This study evaluated the dynamic function of urinary bladder and urethra, and bladder and prostatic calcification in patients with alkaptonuria. The study group was compared with an age-matched control group. All alkaptonuria patients were previously diagnosed with the disorder.
Dynamic bladder and prostatic urethral function have not evaluated before in alkaptonuria patients.

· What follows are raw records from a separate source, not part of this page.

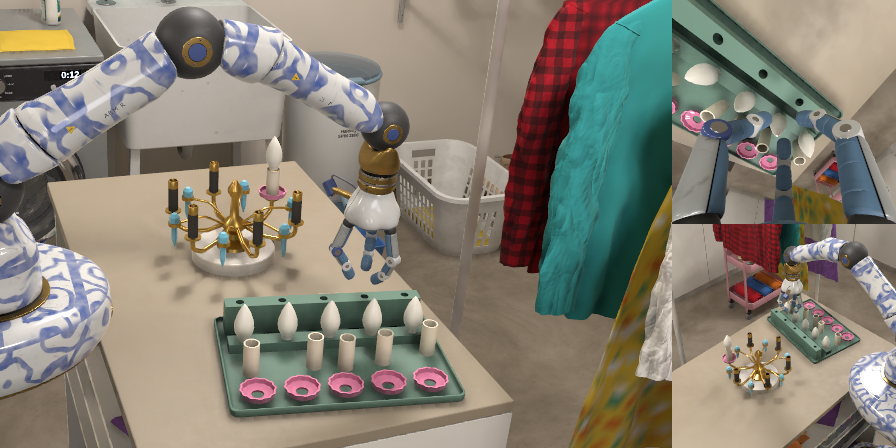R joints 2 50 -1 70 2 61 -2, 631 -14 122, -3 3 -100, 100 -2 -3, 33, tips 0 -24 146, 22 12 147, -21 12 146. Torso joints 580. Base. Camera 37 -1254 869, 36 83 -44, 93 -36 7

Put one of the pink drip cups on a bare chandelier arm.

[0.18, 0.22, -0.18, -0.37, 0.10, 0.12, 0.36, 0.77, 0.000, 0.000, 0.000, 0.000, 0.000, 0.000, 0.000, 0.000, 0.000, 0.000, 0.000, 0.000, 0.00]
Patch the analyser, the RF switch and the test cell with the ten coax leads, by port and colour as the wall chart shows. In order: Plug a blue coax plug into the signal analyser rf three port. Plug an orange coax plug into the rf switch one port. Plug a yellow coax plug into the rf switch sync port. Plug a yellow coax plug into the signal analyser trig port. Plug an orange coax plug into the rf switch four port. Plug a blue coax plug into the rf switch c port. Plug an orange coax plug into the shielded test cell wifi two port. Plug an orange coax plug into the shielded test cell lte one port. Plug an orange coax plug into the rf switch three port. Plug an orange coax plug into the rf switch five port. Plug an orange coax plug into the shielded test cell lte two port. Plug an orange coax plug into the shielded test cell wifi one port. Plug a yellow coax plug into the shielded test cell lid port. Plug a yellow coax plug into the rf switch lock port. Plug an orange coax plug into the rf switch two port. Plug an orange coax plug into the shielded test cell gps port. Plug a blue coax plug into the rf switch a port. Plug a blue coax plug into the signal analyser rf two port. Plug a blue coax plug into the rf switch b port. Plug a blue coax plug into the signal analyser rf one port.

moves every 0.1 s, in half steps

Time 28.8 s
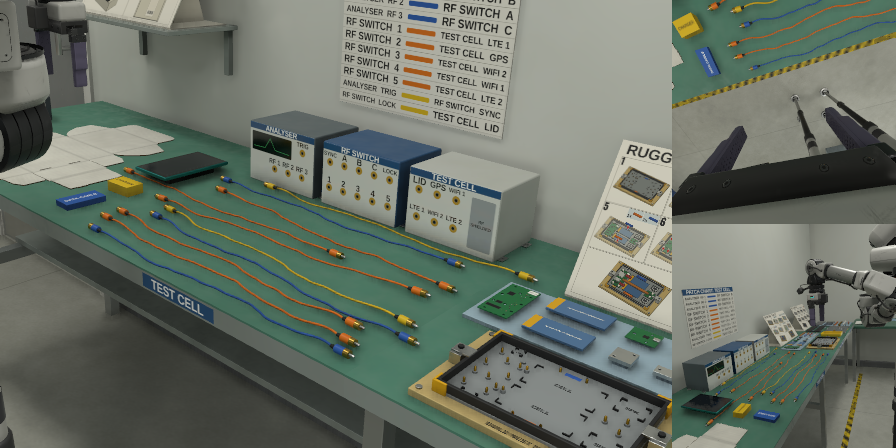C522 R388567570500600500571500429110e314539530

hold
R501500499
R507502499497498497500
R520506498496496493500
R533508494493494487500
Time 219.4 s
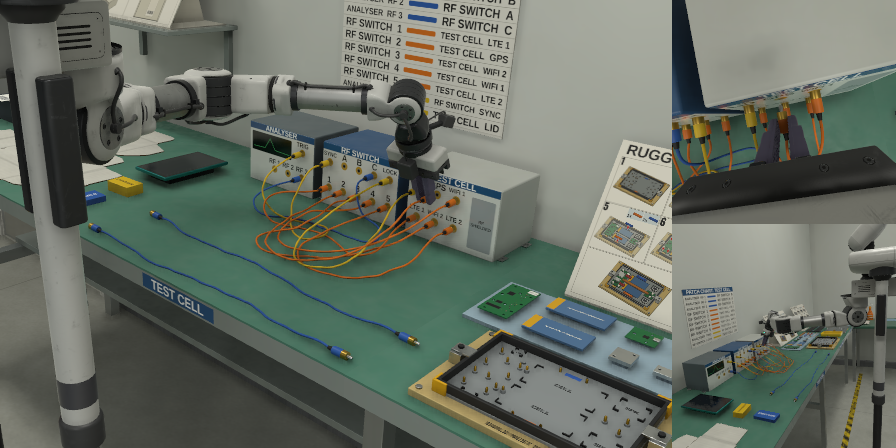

As we know from literature reviews and the progress of the disease, patients may develop calcification in the prostate gland and sometimes in the bladder wall. These calcifications may affect bladder capacity and bladder contractility (dynamic function) and this effect may be detected in urine flow. Bladder capacity was normal in all evaluated alkaptonuria patients in this study in relation to the control group. Flow rate was slightly lower in alkaptonuria patients than in control group patients, but there was no statistically significant difference between the two groups. The number of patients and percent of prostate calcification were higher in alkaptonuria patients than in the control group. Increased prostate calcification may affect the flow of urine through the urethra, as the prostate gland represents the proximal part of the urethra (the urethra presses through the prostate gland via the transition zone). Calcification in the prostate gland may affect the elasticity of the proximal urethral (prostatic urethra), which may impair urinary flow through the prostate gland.
The literature review indicated that alkaptonuria patients have prostatic calcification, which may present as prostatic urethral stones (8) that may lead to bladder outflow obstruction and high pressure on the urinary bladder. This may result in bladder wall thickening to the point of bladder decompensation and bladder hypotonia. In this study, patients with alkaptonuria had a higher incidence of calcification in their prostate gland than those in the control group. However, this did not affect the flow of urine from the bladder enough to be considered statistically different from the control group.
There was only one article in the extant literature on prostatic stones and prostatic calcification compositions. The composition of the crystalline material present in five renal calculi and pieces of prostatic calculi from patients suffering from alkaptonuria was determined by the X-ray powder method. The urinary stones contain standard calculus constituents. Some pieces of the prostatic calculi comprise a substituted calcite Ca (Mg, Mn) CO, a substance not reported hitherto in a calculus. The stones, which are very dark in colour, also contain a small amount of the crystalline melanin-type oxidation product of HGA, and probably a larger amount of the pigment in a finely divided or amorphous state.(9)
The general effects of alkaptonuria on the urinary tract begin in the kidneys and progress to the urethra. It may induce calcification and renal stones throughout the urinary tract; further, precipitation of some waste products inside renal glomeruli or renal tubules may result in renal damage and irreversible effects on the kidneys. The bladder and prostate gland may also be affected. Measurements of renal size, cortical thickness and cortico-medullary differentiation are good indicators of a normal renal function, in addition to blood investigations like serum creatinine, blood urea, urinalysis and microscopy. For financial reasons, we could not run those tests; this could be done in future research. In this study, ultrasound measurements for the two kidneys did not show any statistically significant difference between the two groups. This may indicate normal renal function, but laboratory results will contribute further information on kidney function.
The study showed greater prostatic calcification in the number of affected patients and percent of calcification in the prostate gland. However, this does not represent a statistically significant difference in bladder dynamic function from the control group. Patients with alkaptonuria developed prostate calcification earlier than those in the control group. Renal sizes and cortical thickness that reflected normal or abnormal kidney function were the same in both groups. In another prospective study, we may conduct renal function tests to assess renal function and compare it between alkaptonuria patients and the control group.
Limitations of this study were that some patients had been on medical treatment for alkaptonuria for 1.5 year, while others were not on any kind of medical treatment. Our patient group was not large enough to record a significant and valuable statistical different between the studied and control group due to the rarity of alkaptonuria. The study may be continued for a longer period of follow-up. Further, in addition to the control group, we may divide alkaptonuria patients into two group: treatment and no treatment. Adding a group of patients on alpha blocker medication with benign prostate hyperplasia may help determine if urinary flow rate improves in in alkaptonuria patients with prostate calcification.